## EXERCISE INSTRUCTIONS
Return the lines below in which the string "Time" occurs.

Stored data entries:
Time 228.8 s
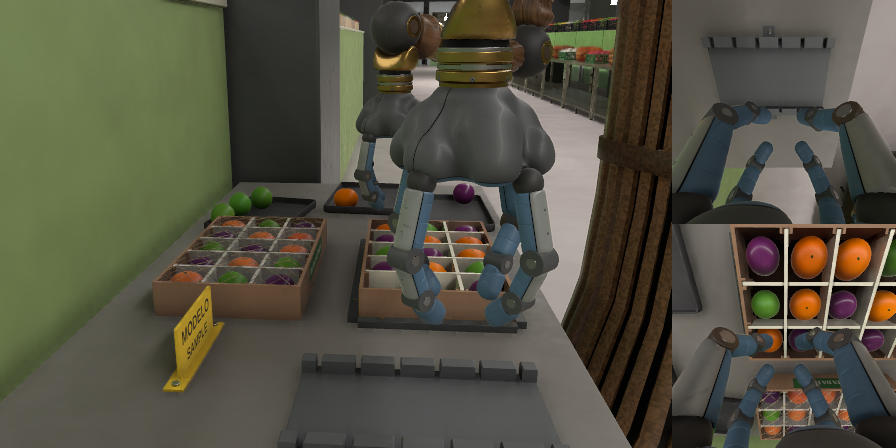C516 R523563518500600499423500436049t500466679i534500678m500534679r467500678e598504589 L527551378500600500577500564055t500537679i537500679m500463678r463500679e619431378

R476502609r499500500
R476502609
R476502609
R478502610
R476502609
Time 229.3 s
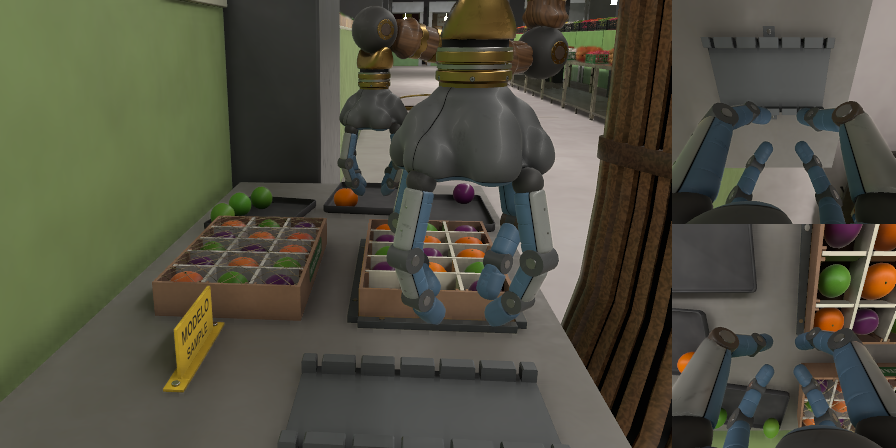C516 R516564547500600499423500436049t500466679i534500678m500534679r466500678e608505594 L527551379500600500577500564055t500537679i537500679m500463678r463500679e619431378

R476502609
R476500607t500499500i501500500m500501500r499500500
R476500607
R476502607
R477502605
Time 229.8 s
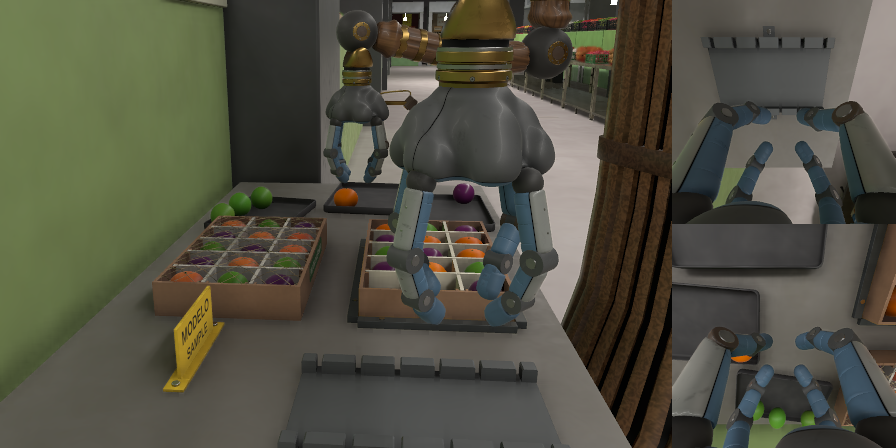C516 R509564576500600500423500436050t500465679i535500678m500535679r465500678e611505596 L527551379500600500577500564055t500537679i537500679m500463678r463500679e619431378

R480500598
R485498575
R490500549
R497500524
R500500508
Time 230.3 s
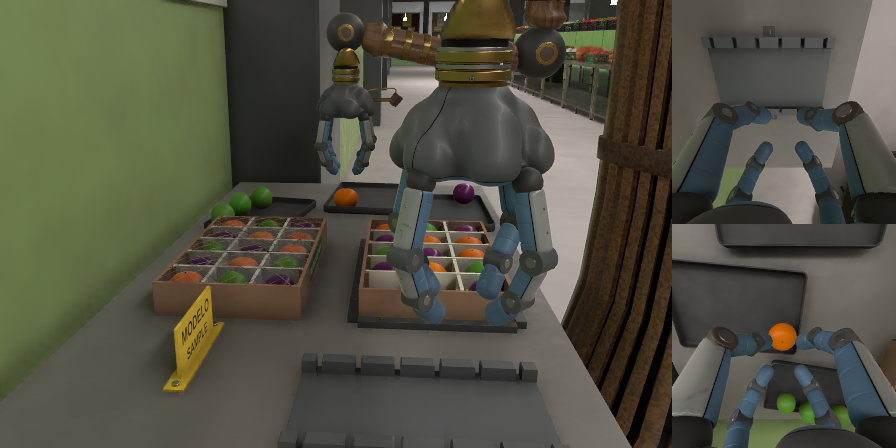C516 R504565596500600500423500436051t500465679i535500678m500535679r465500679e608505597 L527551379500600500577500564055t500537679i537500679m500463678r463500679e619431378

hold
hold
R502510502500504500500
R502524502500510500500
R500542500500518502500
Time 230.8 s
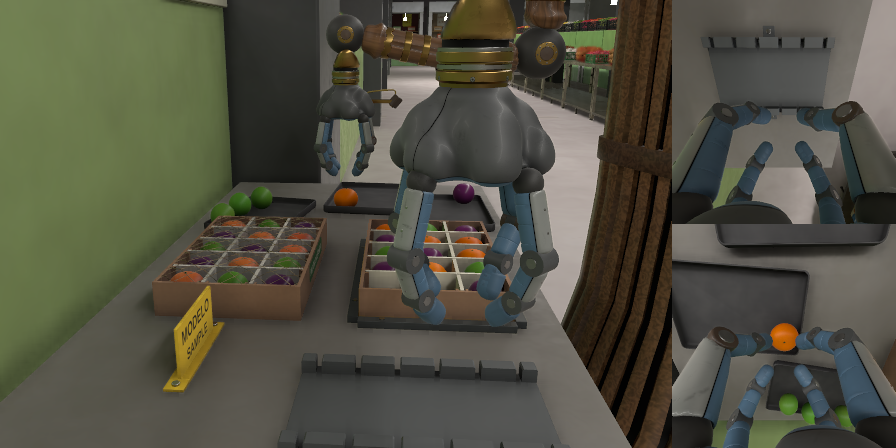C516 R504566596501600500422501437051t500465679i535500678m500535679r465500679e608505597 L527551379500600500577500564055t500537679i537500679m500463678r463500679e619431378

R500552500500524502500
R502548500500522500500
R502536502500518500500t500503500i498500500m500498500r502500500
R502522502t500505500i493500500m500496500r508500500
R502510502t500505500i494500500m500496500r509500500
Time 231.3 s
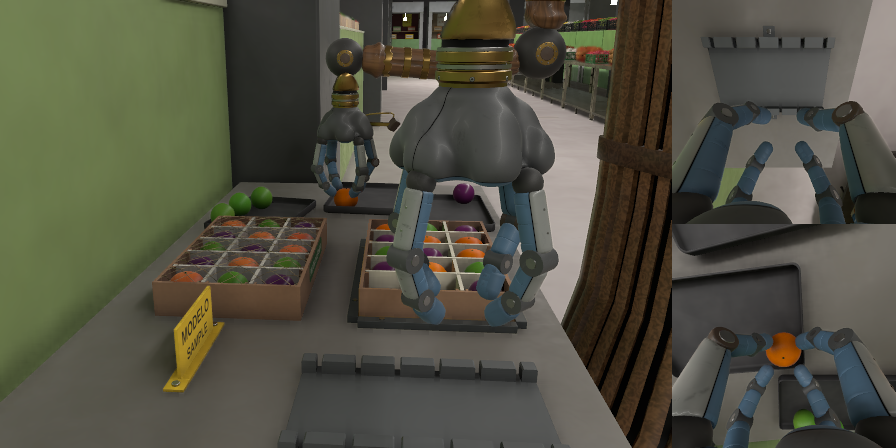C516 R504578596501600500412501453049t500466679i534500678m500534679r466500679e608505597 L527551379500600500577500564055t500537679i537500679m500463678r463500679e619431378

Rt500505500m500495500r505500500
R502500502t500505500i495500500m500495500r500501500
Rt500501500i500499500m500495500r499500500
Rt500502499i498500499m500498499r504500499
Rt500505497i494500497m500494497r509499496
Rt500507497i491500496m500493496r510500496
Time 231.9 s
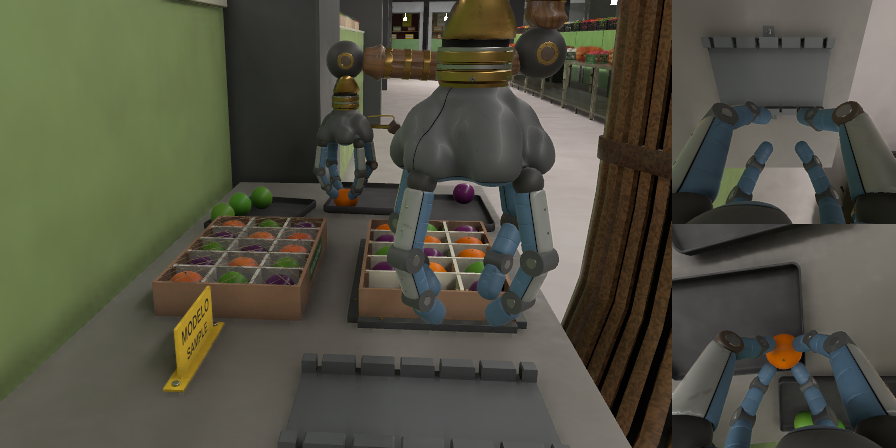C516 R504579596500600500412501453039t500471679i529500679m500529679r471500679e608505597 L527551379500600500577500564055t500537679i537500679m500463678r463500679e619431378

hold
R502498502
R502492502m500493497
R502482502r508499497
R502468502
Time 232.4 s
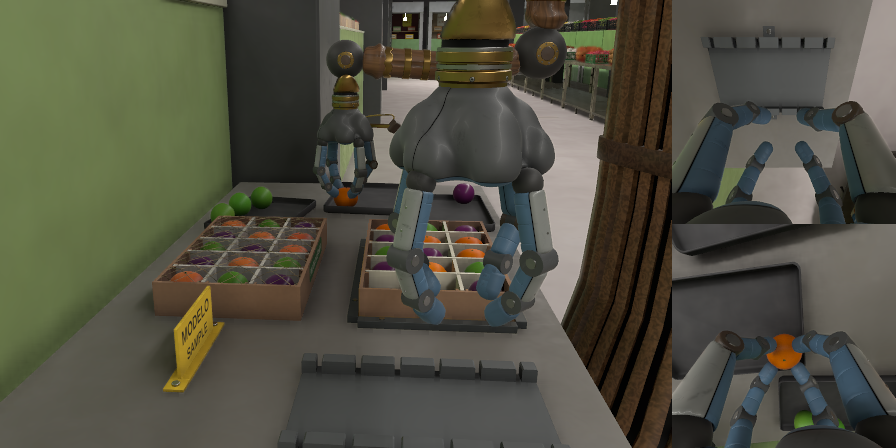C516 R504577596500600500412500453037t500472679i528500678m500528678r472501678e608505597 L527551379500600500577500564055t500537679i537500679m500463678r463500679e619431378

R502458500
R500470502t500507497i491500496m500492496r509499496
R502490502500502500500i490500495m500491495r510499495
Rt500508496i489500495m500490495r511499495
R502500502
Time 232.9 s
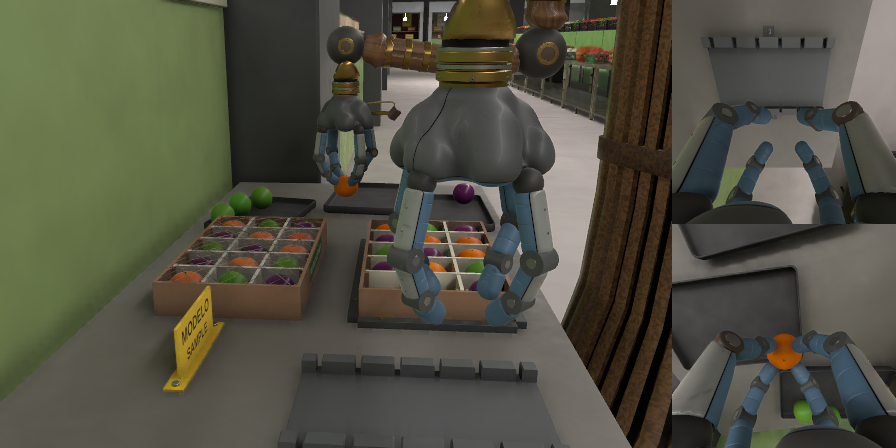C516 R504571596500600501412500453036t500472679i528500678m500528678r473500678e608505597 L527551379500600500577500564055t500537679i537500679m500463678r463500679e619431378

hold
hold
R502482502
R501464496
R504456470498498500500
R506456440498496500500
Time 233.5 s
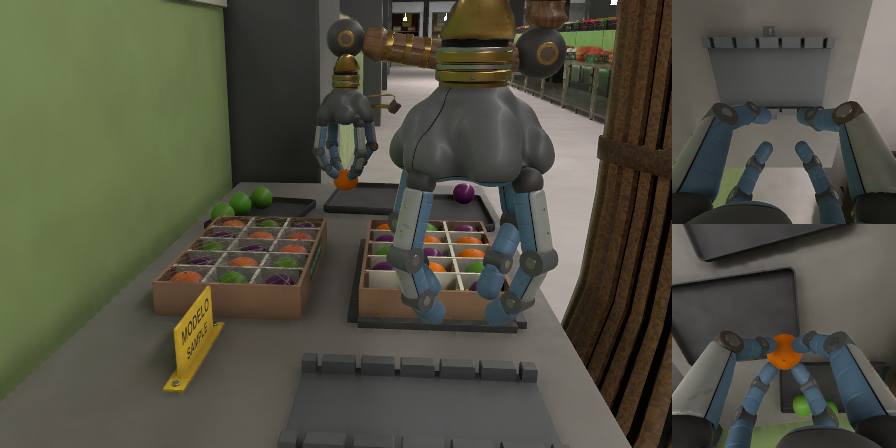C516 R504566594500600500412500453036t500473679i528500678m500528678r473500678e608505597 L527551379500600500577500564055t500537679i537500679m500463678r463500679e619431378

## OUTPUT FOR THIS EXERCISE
Time 228.8 s
Time 229.3 s
Time 229.8 s
Time 230.3 s
Time 230.8 s
Time 231.3 s
Time 231.9 s
Time 232.4 s
Time 232.9 s
Time 233.5 s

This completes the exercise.